I implore you not to destroy the good work that the law enforcement community has accomplished in Maine and throughout the United States in addressing racial/bias based profiling. Police departments like the Lewiston Police Department, which is nationally accredited by the Commission on Accreditation of Law Enforcement Agencies (C.A.L.E.A.), must adhere to the standards set by CALEA, which includes racial/bias based profiling. Departments have policies dealing with the issue. This bill undermines that.

Community Oriented Policing is a philosophy that can be defined in a very simple phrase; police working in partnership with its residents to fight crime and disorder. A partnership has to be based on trust. This bill requiring police to ask people about their immigration status will subvert the trust that police have been trying to build for years.

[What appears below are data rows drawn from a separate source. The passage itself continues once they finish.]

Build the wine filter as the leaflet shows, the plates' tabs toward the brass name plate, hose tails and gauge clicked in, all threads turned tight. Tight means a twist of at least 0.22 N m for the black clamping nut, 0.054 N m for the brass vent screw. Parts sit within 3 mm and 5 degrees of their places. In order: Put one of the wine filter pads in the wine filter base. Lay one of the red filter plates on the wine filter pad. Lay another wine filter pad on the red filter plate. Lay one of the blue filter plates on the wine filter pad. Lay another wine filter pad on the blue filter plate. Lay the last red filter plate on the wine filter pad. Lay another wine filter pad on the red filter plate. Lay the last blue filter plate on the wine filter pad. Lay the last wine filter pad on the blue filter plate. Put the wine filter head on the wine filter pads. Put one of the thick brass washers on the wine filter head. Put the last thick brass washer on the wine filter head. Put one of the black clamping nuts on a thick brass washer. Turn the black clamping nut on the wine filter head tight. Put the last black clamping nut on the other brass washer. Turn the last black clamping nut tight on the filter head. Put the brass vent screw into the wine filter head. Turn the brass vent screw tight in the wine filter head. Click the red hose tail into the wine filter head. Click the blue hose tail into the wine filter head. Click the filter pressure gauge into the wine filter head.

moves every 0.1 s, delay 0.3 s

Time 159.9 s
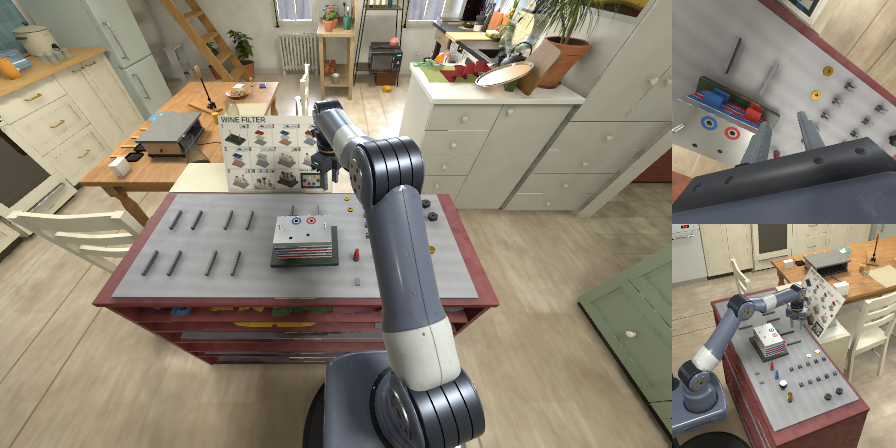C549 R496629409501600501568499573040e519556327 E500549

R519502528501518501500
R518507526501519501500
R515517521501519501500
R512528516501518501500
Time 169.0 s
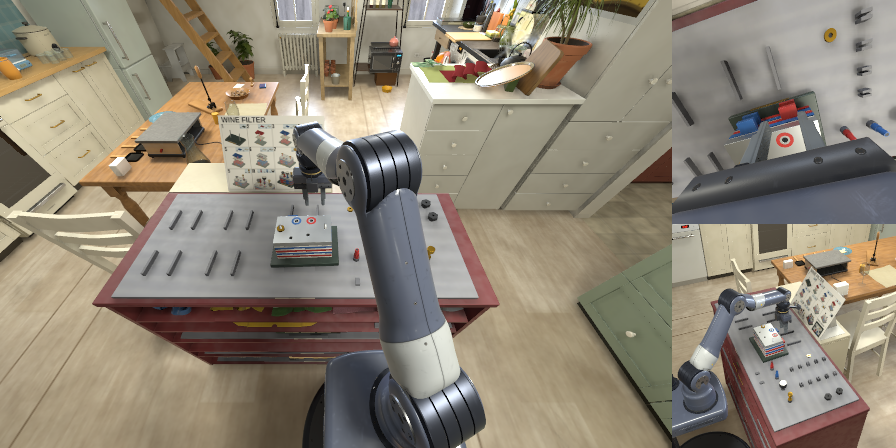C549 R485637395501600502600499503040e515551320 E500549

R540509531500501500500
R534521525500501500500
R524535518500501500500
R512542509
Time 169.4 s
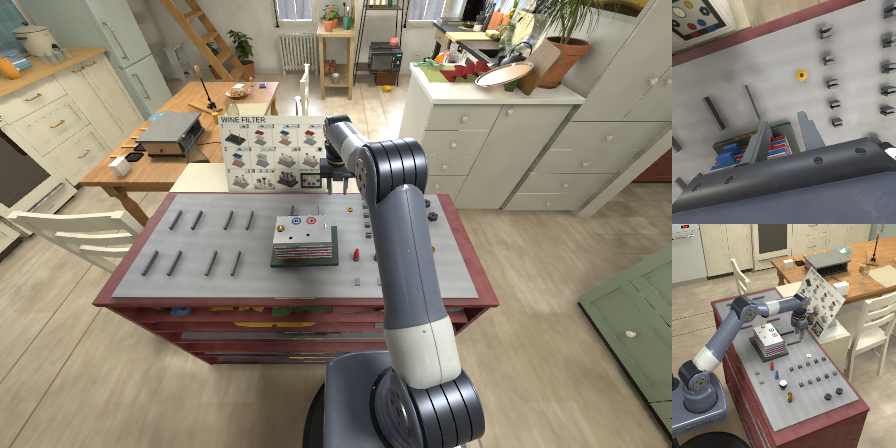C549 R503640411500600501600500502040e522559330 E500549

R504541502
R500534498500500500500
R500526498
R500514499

Cities like Portland and Lewiston-Auburn have diverse populations of immigrants who come from countries where they fear their police. If our police become something they fear, they will not report crimes and will not come forward as victims or as witnesses necessary to prosecute criminals. Police need information in order to be effective.

These types of “reasonable suspicion” queries will no doubt lead to law suits. There are no provisions in place to provide federal powers of arrest in order to enforce immigration laws. There are no provisions in place to provide officers with immunity provisions that federal agents enjoy. There are no provisions in the bill to provide training to police officers in the complex immigration laws.

Transporting detainees to a federal detention facility is another financial burden on local communities. All of this will come at significant cost to municipalities, and it is another unfunded mandate that will be passed on to the local property taxpayer. As local communities, we are already overburdened with federal and state unfunded mandates and reductions in revenue sharing. There is definitely a fiscal note to this bill; you need to know what it is, and I doubt that you can come up with what it truly will be.

Immigrants are vital to Maine’s communities and in our state’s economy. In Lewiston, immigrants are working, paying taxes, starting businesses, volunteering and helping revitalize the city, which like the rest of Maine has an aging population. They are what will sustain us.

Lewiston has been working hard to integrate these New Mainers so that those who are resistant to change come to accept that immigrants are an important part of a city, today and in the future. Please do not destroy what we have tried to build over the past 10 years. We have worked too hard to become the All-America City that we are and have been recognized by the National Civic League. We are truly an engaged community.

There is strength in diversity. I point to the thriving City of Toronto, which is probably one of the most diverse cities in all of North America.

Our borders with our neighboring countries are United States borders and not state borders; therefore it is the United States Government’s responsibility to secure our borders. Immigration reform is long overdue in this country and it is the responsibility of Congress to address this problem. We do not need a hodgepodge of state laws that are discriminatory and will not truly address the issue. I would encourage you, as I have, to communicate the need for immigration reform to our Congressional Delegation.

To quote Lewiston Police Chief Michael Bussiere: “This law seems to be offering an Arizona-style solution to a non-Arizona style problem.”

Tourism is one of our major industries in this state. As you enter Maine, we have a sign that reads: “Welcome to Maine, The Way Life Should Be.”  Underneath, we have another sign that reads: “Open For Business.” If this Arizona style bill passes, you might just as well change those signs and have them read: “Maine is closed for business, enter at your own risk and make sure you have your proof of citizenship.” Simply look at the adverse economic impact the bill had in Arizona.

I urge a unanimous “ought not to pass” vote on this bill that should not see the light of day!